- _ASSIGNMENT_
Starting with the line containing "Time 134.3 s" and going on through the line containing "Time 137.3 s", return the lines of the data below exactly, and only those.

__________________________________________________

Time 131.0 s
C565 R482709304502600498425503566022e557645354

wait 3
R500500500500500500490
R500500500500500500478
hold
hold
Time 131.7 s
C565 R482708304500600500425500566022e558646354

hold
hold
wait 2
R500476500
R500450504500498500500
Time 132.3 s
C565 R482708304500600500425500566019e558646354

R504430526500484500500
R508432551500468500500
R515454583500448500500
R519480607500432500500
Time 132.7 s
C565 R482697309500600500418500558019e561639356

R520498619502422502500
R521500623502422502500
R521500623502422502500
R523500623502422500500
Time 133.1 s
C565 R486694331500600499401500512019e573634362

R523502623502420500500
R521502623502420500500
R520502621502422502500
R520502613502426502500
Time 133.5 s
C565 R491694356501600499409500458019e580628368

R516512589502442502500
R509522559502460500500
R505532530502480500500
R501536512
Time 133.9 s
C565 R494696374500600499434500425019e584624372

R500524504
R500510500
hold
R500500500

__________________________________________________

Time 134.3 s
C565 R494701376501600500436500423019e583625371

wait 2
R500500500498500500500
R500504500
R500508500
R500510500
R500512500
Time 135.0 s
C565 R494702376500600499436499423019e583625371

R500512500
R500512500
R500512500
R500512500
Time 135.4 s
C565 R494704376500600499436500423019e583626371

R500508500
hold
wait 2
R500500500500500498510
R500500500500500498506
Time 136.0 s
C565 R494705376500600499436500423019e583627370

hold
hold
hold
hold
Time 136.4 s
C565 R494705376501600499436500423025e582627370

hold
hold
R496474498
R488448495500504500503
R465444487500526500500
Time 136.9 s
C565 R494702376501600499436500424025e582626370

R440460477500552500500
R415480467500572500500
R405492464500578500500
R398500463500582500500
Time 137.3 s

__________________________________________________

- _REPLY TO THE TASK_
Time 134.3 s
C565 R494701376501600500436500423019e583625371

wait 2
R500500500498500500500
R500504500
R500508500
R500510500
R500512500
Time 135.0 s
C565 R494702376500600499436499423019e583625371

R500512500
R500512500
R500512500
R500512500
Time 135.4 s
C565 R494704376500600499436500423019e583626371

R500508500
hold
wait 2
R500500500500500498510
R500500500500500498506
Time 136.0 s
C565 R494705376500600499436500423019e583627370

hold
hold
hold
hold
Time 136.4 s
C565 R494705376501600499436500423025e582627370

hold
hold
R496474498
R488448495500504500503
R465444487500526500500
Time 136.9 s
C565 R494702376501600499436500424025e582626370

R440460477500552500500
R415480467500572500500
R405492464500578500500
R398500463500582500500
Time 137.3 s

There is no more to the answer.